Price of college not worth it

Tuition must be lowered if society expects college graduates

Bodie Mangels, Reporter

College for many seems like a dream with all the depictions people have seen in shows and movies like, the two Neighbors movies. They depict college life as just partying and not having to worry about studying or classes. One thing that these mainstream movies and shows don’t showcase is having to deal with student loan debt while juggling college as a full-time gig.

According to the National center for Education Statistics in 2019, 19.9 million students will attend colleges and universities and half of them are expected to take on student loans. Those students that rely on student loans to get a bachelor’s degree can expect to borrow $37,400.

It’s not just young people who have it bad. More than 3 million Americans ages 60 and older owe more than $86 billion in student loans altogether. “The fastest growing segment of student loan borrowers are actually older Americans,” Seth Frotman who is a student loan debt expert, used to work at the Consumer Financial Protection Bureau said.

The federal government offers no support or relief on the matter. According to Fortman they will literally seize their social security benefits and that student loans are driving tens of thousands of older Americans into poverty.

One argument against the student loan debt crisis is that once someone has a bachelor’s degree, they would be able to get a good enough paying job that would pay off their debt. But what some people don’t consider is other expenses of living a sustainable life. People want to live in their own house and that means taking on a mortgage. They also want a car which comes with a car loan plus there are taxes.

Society has a long list of standards and going to college is one of them.
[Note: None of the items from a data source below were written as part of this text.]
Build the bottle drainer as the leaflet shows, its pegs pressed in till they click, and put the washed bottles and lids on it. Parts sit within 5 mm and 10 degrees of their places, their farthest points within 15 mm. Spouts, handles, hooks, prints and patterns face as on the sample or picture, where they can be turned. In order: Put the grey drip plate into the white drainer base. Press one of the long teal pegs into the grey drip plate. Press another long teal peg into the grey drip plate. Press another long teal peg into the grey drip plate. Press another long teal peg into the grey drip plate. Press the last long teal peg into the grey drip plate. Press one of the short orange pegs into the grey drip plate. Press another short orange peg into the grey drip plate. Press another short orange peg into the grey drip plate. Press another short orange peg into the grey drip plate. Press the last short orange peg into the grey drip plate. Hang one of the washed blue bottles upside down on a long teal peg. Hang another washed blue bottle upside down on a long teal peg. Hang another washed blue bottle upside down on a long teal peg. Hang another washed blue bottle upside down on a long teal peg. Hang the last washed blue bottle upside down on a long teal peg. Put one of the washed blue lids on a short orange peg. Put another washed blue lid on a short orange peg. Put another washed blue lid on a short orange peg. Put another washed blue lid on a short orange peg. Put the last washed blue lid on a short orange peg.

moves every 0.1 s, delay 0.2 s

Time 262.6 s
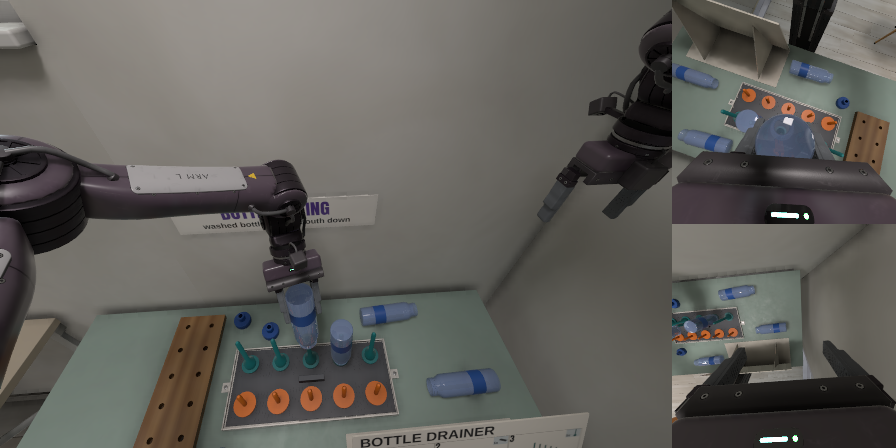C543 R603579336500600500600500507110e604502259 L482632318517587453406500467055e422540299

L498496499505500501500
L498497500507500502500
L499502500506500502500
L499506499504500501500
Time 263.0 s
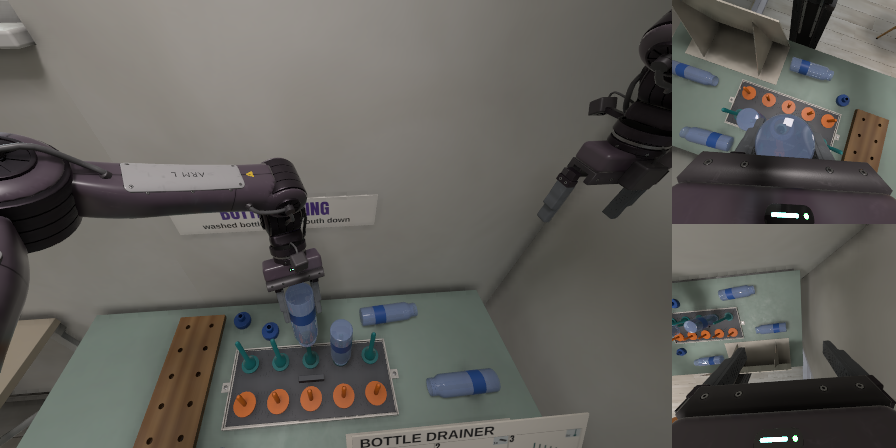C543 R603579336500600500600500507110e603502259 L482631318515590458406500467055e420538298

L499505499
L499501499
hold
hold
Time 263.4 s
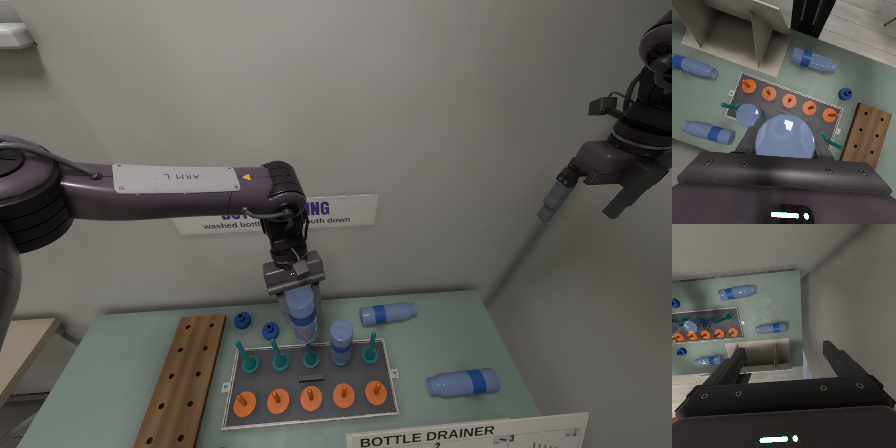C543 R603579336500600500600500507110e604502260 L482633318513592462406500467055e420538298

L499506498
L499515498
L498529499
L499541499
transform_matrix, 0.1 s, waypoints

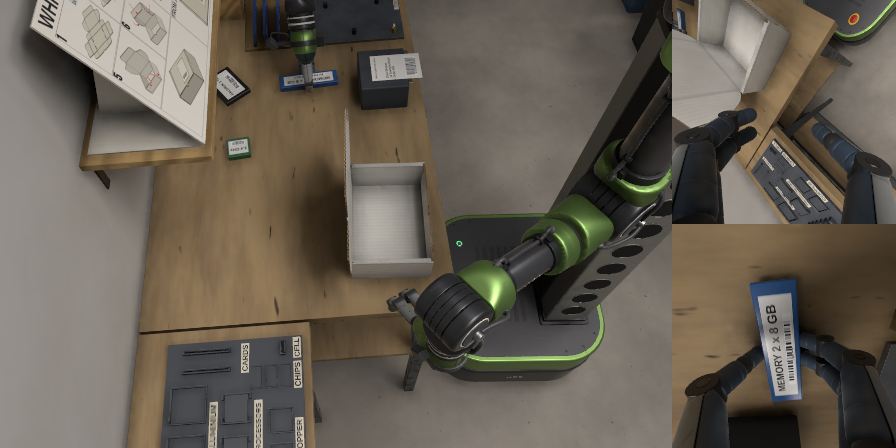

While society has these standards they never wants to help once anyone needs financial aid to pay for college.

Out of the 38 thousand whom applied only 262 have successfully gotten loan forgiveness. With the rising debt in America individuals have taken it upon themselves to help the matter

Back in May, of 2019 billionaire Robert F. Smith pledged to pay off the student loans of 400 graduating seniors during his commencement address at Morehouse College in Atlanta, Georgia.

Even local seniors have the opportunity to be accepted for the Buffet Scholarship which will pay for their resident tuition, fees, books, room and board, personal expenses and transport. But they have to attend a public, in- state school.

There’s also trade school as an option, which on average costs anywhere from $3,000 to $10,000 a year compared to college that on average costs $20,000 a year, but no one advertises trade school as an option for students to pursue.

Once we lower the cost of tuition, maybe more people can see college as their future. College seems huge and daunting because of the risk that comes along with it, if they fail and don’t graduate they have years of debt and they don’t even have a degree to show for it. College seems more like a liability than an opportunity to further one’s education because the cost is simply astronomical, we must lower the cost of college.

Until tuition for college is lowered and more reasonable I won’t be going to college.